Direktur Jenderal Pengendalian Perubahan Iklim Laksmi Dhewanthi menjelaskan yang dimaksud dengan Visi Indonesia 2045 adalah terwujudnya Indonesia maju, berdaulat, mandiri, dan berkepribadian, berlandaskan gotong royong diterjemahkan, salah satunya melalui misi Mencapai Lingkungan Hidup yang Berkelanjutan.
“Untuk mencapai visi Indonesia emas 2045, diperlukan pondasi yang kuat dalam perlindungan lingkungan dan iklim,” kata Laksmi dalam acara Seminar Pra-Muktamar Muhammadiyah di Universitas Muhammadiyah Pontianak, Sabtu (9/4/2022).

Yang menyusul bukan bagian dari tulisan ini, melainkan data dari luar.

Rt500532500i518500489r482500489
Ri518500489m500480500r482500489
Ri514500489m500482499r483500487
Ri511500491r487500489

Dan hal tersebut, lanjutnya, membutuhkan partisipasi semua pihak, lintas generasi, lintas disiplin maupun lintas sektor, untuk secara kolektif ikut memikirkan inovasi dan solusi di seluruh bidang kehidupan.
Laksmi menyatakan Indonesia menunjukkan komitmen yang kuat dalam Perubahan Iklim melalui dokumen Updated Nationally Determined Contribution, Long Term Strategy Low Carbon Climate Resilience 2050 (LTS-LCCR 2050), Peta Jalan NDC, dan terakhir kebijakan FOLU Net Sink 2030 yang merupakan panduan bekerja, agenda perubahan iklim sektor kehutanan dan lahan di Indonesia untuk mengakselerasi penurunan Gas Rumah Kaca.

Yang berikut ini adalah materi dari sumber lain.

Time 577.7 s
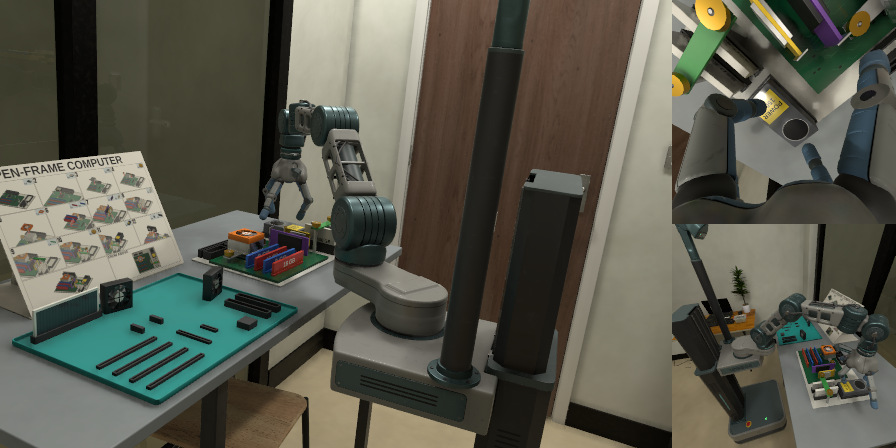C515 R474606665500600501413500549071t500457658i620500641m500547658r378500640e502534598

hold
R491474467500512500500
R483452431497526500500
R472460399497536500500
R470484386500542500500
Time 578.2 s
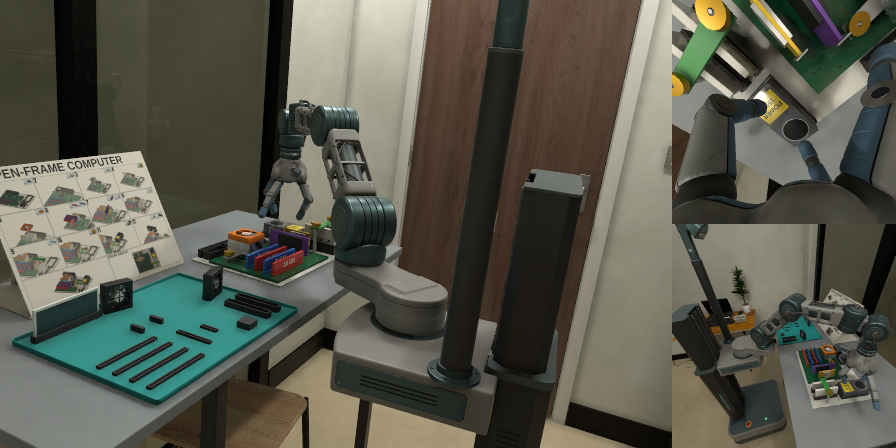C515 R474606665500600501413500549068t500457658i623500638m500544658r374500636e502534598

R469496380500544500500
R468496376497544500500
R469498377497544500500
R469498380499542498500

“Upaya pengendalian perubahan iklim merupakan salah satu bentuk kesalehan ekologis, yaitu kesadaran dan kearifan serta kepedulian tentang pentingnya lingkungan hidup dan dikristalisasikan dalam tindakan pelestarian lingkungan hidup,” paparnya.

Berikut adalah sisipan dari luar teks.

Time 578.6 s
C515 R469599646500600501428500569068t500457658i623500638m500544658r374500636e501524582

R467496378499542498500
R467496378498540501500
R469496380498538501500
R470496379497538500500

Terkait konteks kesalehan ekologis, ada dua program yang disoroti Laksmi. Pertama, Program Kampung Iklim (Proklim), yaitu sebuah program nasional yang dikelola oleh Kementerian Lingkungan Hidup dan Kehutanan dalam rangka meningkatkan keterlibatan masyarakat dan pemangku kepentingan lain untuk melakukan penguatan kapasitas adaptasi terhadap dampak perubahan iklim dan penurunan emisi Gas Rumah Kaca.
Kedua, program Masyarakat Peduli Api, yaitu masyarakat yang secara sukarela peduli terhadap pengendalian kebakaran hutan dan lahan yang telah dilatih atau diberi pembekalan serta dapat diberdayakan untuk membantu kegiatan pengendalian kebakaran hutan dan lahan.
“Kedua program tersebut merupakan bentuk kesalehan ekologis karena merupakan berbasis tapak dan melibatkan para pihak dalam implementasinya untuk melindungi lingkungan dari kerusakan akibat kebakaran hutan dan lahan serta perubahan iklim,” pungkasnya.